The business case for eNotes has strengthened as execution data becomes increasingly difficult to ignore. Fannie Mae reported that lenders who originate more than a quarter of their loans in the form of eNotes face near-funding timelines that are up to five days faster than comparable paper notes. In an environment where warehouse utilization and capital velocity matter, that delta is meaningful.

Cost savings follow speed. Data presented at the Mortgage Bankers Association 2025 (MBA Secondary and Capital Markets Conference).) has linked eNotes to an average savings per loan of more than $200, thanks to fewer document defects, fewer manual actions, and lower post-closing overhead costs. At scale, these savings impact staffing models and reduce the operational drag that paper collateral places on financing and delivery.

Scaling up requires operational discipline

The lessons are also better understood operationally. eNotes do not fail at the time of execution; they fail at transfers. Integration gaps between eClose platforms, eVaults, and downstream investor pipelines are responsible for most of the early friction. Lenders who view eNotes as a full lifecycle process, rather than a closing event, are the ones who scale successfully.

That life cycle continues to extend beyond just financing and delivery, but also service. Servicers rely on clear, authoritative control over the promissory note to support routine loan management, as well as more complex events such as service transfers, loss mitigation, and default resolution. When properly recorded, tracked, and maintained, eNotes can reduce uncertainty surrounding the location and control of banknotes, which historically has involved complicated maintenance efforts.

As wallets change hands, digital collateral can also streamline service transfers by eliminating the need for moving physical notes and manual reconciliation. Instead of coordinating the transmission of paper records and confirmations of custody, administrators can rely on standardized, auditable documents to confirm control and status. That visibility supports faster onboarding, reduces operational risk and helps ensure continuity as loans move across servicing platforms.

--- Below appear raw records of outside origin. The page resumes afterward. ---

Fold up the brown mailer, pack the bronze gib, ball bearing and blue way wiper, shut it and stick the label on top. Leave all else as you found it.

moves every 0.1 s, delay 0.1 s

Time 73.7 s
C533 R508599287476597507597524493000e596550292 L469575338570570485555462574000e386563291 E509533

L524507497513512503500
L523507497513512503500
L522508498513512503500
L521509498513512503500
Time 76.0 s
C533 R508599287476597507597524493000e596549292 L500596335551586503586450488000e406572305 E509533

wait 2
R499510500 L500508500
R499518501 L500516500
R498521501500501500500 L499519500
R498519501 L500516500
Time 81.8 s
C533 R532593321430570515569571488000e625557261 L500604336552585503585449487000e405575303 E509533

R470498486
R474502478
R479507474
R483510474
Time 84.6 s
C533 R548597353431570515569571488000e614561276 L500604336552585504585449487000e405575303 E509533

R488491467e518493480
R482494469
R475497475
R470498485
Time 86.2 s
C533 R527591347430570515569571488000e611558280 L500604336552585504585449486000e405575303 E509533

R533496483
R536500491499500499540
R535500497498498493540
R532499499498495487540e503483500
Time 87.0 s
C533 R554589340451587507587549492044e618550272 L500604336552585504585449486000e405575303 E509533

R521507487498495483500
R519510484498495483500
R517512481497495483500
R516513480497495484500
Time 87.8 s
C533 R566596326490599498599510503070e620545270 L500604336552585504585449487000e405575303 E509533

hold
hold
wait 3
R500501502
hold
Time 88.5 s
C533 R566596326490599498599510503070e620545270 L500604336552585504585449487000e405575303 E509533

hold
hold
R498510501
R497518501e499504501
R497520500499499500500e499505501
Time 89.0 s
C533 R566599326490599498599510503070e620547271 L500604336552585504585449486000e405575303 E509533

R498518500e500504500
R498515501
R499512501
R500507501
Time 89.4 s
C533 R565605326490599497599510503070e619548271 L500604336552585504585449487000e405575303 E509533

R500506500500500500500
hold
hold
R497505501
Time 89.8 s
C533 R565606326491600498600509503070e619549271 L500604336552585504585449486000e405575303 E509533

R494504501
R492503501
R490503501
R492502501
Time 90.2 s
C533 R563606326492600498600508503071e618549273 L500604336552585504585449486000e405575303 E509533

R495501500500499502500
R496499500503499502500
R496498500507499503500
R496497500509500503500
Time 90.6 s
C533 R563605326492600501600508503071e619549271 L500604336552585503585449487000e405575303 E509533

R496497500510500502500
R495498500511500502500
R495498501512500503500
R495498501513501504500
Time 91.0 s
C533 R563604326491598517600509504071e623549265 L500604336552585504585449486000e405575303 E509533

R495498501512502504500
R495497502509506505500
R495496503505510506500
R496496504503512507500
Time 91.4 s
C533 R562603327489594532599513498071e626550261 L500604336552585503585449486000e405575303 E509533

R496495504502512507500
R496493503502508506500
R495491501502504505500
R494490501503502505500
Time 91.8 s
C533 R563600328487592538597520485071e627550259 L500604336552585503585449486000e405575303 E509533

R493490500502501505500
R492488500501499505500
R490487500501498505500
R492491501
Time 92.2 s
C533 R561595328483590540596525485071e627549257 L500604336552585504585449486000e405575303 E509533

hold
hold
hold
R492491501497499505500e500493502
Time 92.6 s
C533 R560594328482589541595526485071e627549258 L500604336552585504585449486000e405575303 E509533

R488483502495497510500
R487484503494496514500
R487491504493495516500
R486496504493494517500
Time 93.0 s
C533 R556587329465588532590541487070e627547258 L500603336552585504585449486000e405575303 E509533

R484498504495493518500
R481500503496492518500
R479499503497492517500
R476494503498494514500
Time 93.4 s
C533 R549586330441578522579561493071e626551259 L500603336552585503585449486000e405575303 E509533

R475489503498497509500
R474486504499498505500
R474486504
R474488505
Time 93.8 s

This includes validating metadata prior to transfer, explicitly scheduling exceptions, and ensuring monitoring occurs both after a loan leaves the closing room and throughout the life of the loan. It also means internal coordination. eNotes cover collateral custody, compliance, financing, secondary marketing and servicing. Programs stall when ownership is fragmented and accelerate when responsibility is shared.

That discipline often depends on lenders and servicers working with technology partners capable of supporting consistent execution across the entire loan lifecycle, rather than offering solutions optimized for a single stage of the process. Fragmented platforms can reintroduce the same transmission risks that digital collateral is designed to eliminate.

From digital initiative to basic capacity

Perhaps the most important shift is conceptual. eNotes are no longer seen primarily as an improvement to the borrower experience or as a milestone in digital transformation. They are evaluated as an execution strategy that includes origination, financing, delivery and service. Faster financing, fewer defects, stronger auditability and more predictable collateral controls are resonating with both secondary and service teams in a way that the first digital messaging did not.

The market does not demand universal adoption overnight. But it rewards lenders who remove avoidable friction from the movement of collateral. In this context, eNotes are moving from the category of “emerging technology” to that of an operational discipline.

For lenders assessing where incremental efficiency gains still exist, the evidence increasingly points to the note itself. The question is no longer whether the ecosystem can support digital collateral. The issue is whether lenders can afford to leave that value unrealized as execution expectations continue to rise.

Brian Webster is the president of NotaryCam, a company owned by Stewart.
This column does not necessarily reflect the opinion of HousingWire’s editorial staff and its owners. To contact the editor responsible for this piece: [email protected].